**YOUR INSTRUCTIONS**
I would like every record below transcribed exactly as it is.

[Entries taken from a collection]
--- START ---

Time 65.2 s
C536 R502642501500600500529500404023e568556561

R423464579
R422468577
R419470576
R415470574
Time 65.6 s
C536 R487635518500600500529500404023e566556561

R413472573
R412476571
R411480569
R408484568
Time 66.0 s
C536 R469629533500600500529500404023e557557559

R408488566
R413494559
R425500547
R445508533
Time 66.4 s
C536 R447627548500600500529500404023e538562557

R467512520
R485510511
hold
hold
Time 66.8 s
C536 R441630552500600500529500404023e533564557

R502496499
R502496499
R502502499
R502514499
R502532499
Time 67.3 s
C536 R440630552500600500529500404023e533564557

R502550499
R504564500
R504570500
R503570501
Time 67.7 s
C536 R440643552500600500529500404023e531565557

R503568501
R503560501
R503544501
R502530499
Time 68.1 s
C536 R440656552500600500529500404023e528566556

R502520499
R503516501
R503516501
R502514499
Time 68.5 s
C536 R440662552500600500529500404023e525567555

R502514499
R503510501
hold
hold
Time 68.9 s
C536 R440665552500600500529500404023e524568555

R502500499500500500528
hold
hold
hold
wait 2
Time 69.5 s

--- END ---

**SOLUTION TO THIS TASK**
Time 65.2 s
C536 R502642501500600500529500404023e568556561

R423464579
R422468577
R419470576
R415470574
Time 65.6 s
C536 R487635518500600500529500404023e566556561

R413472573
R412476571
R411480569
R408484568
Time 66.0 s
C536 R469629533500600500529500404023e557557559

R408488566
R413494559
R425500547
R445508533
Time 66.4 s
C536 R447627548500600500529500404023e538562557

R467512520
R485510511
hold
hold
Time 66.8 s
C536 R441630552500600500529500404023e533564557

R502496499
R502496499
R502502499
R502514499
R502532499
Time 67.3 s
C536 R440630552500600500529500404023e533564557

R502550499
R504564500
R504570500
R503570501
Time 67.7 s
C536 R440643552500600500529500404023e531565557

R503568501
R503560501
R503544501
R502530499
Time 68.1 s
C536 R440656552500600500529500404023e528566556

R502520499
R503516501
R503516501
R502514499
Time 68.5 s
C536 R440662552500600500529500404023e525567555

R502514499
R503510501
hold
hold
Time 68.9 s
C536 R440665552500600500529500404023e524568555

R502500499500500500528
hold
hold
hold
wait 2
Time 69.5 s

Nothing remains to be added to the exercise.